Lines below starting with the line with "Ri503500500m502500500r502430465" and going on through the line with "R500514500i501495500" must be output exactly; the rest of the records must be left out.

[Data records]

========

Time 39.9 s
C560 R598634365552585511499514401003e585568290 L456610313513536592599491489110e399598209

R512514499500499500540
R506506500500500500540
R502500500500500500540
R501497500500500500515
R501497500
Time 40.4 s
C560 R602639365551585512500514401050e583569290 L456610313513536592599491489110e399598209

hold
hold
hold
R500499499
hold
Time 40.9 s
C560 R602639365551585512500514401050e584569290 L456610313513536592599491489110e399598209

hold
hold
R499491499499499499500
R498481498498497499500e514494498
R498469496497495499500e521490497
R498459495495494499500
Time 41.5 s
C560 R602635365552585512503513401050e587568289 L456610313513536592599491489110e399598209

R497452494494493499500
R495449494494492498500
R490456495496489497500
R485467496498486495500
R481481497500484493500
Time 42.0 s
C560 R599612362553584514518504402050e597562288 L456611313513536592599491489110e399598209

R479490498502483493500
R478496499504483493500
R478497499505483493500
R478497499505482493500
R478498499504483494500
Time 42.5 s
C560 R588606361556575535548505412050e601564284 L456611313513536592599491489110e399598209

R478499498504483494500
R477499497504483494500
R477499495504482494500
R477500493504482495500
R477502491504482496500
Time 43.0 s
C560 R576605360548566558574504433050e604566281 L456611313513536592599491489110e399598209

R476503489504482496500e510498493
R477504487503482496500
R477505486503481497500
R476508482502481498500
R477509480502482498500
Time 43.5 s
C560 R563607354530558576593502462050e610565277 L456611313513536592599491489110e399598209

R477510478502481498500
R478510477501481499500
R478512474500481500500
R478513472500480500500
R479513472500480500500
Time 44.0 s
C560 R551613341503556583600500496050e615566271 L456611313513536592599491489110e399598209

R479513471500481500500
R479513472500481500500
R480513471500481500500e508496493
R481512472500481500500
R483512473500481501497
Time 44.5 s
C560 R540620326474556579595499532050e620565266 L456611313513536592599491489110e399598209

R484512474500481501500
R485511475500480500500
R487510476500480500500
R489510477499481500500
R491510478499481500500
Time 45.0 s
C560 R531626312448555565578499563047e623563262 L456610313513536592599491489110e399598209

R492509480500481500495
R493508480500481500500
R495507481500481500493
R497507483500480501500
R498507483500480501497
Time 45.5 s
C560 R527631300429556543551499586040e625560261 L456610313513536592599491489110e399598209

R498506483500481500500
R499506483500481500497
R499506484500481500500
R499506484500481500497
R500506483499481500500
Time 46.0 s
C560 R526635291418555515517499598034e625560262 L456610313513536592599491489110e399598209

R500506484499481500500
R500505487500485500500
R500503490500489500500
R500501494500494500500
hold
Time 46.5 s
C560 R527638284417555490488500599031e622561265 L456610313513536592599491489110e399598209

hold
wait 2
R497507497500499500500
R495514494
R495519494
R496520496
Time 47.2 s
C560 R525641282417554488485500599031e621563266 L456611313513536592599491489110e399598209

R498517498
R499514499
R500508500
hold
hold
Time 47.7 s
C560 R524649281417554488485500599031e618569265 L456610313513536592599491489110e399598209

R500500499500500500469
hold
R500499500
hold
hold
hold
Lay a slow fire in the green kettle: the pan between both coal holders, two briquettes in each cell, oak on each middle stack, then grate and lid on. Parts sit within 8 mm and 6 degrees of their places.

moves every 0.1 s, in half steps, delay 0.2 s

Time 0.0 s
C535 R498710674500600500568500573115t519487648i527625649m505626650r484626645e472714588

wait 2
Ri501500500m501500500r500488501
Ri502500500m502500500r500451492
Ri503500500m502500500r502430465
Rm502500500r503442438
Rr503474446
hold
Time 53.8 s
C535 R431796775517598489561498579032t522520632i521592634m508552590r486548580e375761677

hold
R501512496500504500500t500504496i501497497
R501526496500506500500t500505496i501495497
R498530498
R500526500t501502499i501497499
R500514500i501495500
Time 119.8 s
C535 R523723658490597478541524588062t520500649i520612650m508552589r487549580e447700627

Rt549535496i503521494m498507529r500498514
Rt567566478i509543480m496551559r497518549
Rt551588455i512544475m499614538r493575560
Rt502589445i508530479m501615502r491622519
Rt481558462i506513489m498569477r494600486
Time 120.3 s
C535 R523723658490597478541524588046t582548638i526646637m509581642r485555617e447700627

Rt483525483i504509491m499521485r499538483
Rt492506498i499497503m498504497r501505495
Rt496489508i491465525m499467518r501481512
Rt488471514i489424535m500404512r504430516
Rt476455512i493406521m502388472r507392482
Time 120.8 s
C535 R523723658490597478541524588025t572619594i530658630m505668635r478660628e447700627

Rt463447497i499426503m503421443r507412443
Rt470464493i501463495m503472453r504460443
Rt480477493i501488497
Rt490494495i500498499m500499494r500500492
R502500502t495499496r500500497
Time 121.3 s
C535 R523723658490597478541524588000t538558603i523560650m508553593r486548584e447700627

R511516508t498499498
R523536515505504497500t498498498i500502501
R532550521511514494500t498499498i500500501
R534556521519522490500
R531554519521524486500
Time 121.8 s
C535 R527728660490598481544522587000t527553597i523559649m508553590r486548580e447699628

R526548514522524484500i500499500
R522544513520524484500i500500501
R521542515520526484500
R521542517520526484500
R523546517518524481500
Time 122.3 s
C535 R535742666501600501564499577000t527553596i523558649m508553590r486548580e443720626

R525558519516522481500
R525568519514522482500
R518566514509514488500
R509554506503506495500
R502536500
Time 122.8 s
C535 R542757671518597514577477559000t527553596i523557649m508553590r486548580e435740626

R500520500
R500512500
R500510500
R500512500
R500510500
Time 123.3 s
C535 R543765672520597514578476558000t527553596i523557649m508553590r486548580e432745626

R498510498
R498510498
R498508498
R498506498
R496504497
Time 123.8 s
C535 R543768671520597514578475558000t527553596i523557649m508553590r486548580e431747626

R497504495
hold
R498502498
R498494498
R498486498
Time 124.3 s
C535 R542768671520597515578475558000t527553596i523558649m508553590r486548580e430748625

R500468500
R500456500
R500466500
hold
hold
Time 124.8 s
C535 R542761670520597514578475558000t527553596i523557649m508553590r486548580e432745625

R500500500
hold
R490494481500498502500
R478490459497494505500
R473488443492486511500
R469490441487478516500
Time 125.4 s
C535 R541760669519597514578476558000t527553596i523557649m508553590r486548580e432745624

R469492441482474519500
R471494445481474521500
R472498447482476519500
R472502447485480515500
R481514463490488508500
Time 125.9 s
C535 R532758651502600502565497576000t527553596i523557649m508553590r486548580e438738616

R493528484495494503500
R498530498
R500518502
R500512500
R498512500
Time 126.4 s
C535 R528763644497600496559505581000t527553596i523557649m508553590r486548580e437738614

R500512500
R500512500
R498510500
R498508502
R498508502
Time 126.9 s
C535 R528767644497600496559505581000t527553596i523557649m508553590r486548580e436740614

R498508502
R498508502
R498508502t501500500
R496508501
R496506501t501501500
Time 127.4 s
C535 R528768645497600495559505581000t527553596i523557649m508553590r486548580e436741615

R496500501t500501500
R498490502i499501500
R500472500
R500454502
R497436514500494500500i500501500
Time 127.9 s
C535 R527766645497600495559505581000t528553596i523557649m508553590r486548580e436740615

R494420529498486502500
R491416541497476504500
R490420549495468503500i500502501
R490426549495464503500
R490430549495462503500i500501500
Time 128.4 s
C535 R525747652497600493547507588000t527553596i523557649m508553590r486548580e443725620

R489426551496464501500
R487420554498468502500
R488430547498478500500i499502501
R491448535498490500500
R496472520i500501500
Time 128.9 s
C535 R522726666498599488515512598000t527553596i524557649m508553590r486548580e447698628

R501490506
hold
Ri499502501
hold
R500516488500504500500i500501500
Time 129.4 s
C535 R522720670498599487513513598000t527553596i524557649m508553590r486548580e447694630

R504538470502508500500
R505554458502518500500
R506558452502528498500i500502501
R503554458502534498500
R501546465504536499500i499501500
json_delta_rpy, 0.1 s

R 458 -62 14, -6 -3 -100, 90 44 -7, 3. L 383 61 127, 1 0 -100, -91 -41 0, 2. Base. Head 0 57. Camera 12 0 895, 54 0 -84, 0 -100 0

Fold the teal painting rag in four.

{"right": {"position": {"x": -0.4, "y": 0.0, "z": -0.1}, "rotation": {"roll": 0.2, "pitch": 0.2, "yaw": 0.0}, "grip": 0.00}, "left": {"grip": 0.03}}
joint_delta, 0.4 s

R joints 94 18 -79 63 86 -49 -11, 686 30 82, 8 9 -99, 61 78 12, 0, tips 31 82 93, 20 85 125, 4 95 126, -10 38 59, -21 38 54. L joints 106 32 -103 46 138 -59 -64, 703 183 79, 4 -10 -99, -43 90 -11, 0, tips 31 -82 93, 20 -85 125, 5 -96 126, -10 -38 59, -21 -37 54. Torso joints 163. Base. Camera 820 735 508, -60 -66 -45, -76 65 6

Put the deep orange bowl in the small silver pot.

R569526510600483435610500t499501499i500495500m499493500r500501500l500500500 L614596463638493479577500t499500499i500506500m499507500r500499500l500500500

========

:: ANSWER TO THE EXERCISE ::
Ri503500500m502500500r502430465
Rm502500500r503442438
Rr503474446
hold
Time 53.8 s
C535 R431796775517598489561498579032t522520632i521592634m508552590r486548580e375761677

hold
R501512496500504500500t500504496i501497497
R501526496500506500500t500505496i501495497
R498530498
R500526500t501502499i501497499
R500514500i501495500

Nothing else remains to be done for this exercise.